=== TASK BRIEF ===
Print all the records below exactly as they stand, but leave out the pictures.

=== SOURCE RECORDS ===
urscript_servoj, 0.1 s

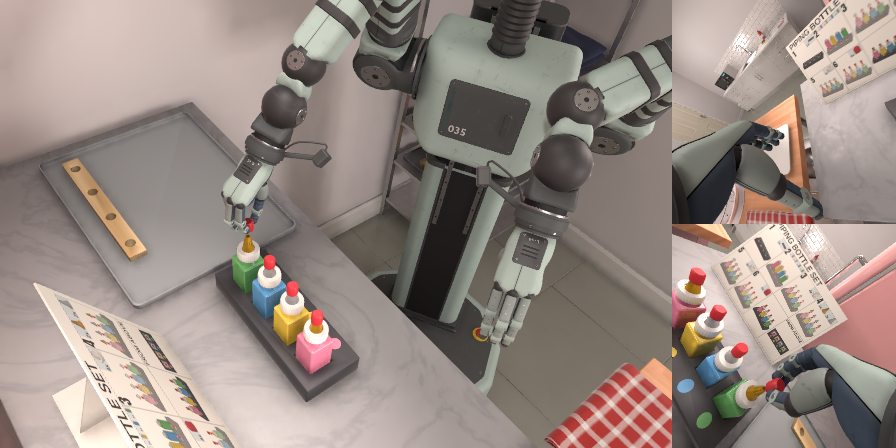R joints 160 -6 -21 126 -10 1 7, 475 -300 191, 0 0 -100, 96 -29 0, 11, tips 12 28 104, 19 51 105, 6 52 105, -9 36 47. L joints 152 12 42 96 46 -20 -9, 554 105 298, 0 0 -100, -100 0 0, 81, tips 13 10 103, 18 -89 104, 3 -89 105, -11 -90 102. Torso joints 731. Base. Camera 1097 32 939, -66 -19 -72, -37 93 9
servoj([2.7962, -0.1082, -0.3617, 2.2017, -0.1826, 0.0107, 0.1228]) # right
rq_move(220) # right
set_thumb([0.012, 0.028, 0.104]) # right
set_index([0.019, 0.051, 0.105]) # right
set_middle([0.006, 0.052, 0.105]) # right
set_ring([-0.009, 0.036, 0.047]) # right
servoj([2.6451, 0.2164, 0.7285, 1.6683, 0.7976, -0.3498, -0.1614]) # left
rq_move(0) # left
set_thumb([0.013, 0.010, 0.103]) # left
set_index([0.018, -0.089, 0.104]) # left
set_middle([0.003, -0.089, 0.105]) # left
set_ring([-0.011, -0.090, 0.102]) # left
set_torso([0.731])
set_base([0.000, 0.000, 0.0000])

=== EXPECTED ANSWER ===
urscript_servoj, 0.1 s

R joints 160 -6 -21 126 -10 1 7, 475 -300 191, 0 0 -100, 96 -29 0, 11, tips 12 28 104, 19 51 105, 6 52 105, -9 36 47. L joints 152 12 42 96 46 -20 -9, 554 105 298, 0 0 -100, -100 0 0, 81, tips 13 10 103, 18 -89 104, 3 -89 105, -11 -90 102. Torso joints 731. Base. Camera 1097 32 939, -66 -19 -72, -37 93 9
servoj([2.7962, -0.1082, -0.3617, 2.2017, -0.1826, 0.0107, 0.1228]) # right
rq_move(220) # right
set_thumb([0.012, 0.028, 0.104]) # right
set_index([0.019, 0.051, 0.105]) # right
set_middle([0.006, 0.052, 0.105]) # right
set_ring([-0.009, 0.036, 0.047]) # right
servoj([2.6451, 0.2164, 0.7285, 1.6683, 0.7976, -0.3498, -0.1614]) # left
rq_move(0) # left
set_thumb([0.013, 0.010, 0.103]) # left
set_index([0.018, -0.089, 0.104]) # left
set_middle([0.003, -0.089, 0.105]) # left
set_ring([-0.011, -0.090, 0.102]) # left
set_torso([0.731])
set_base([0.000, 0.000, 0.0000])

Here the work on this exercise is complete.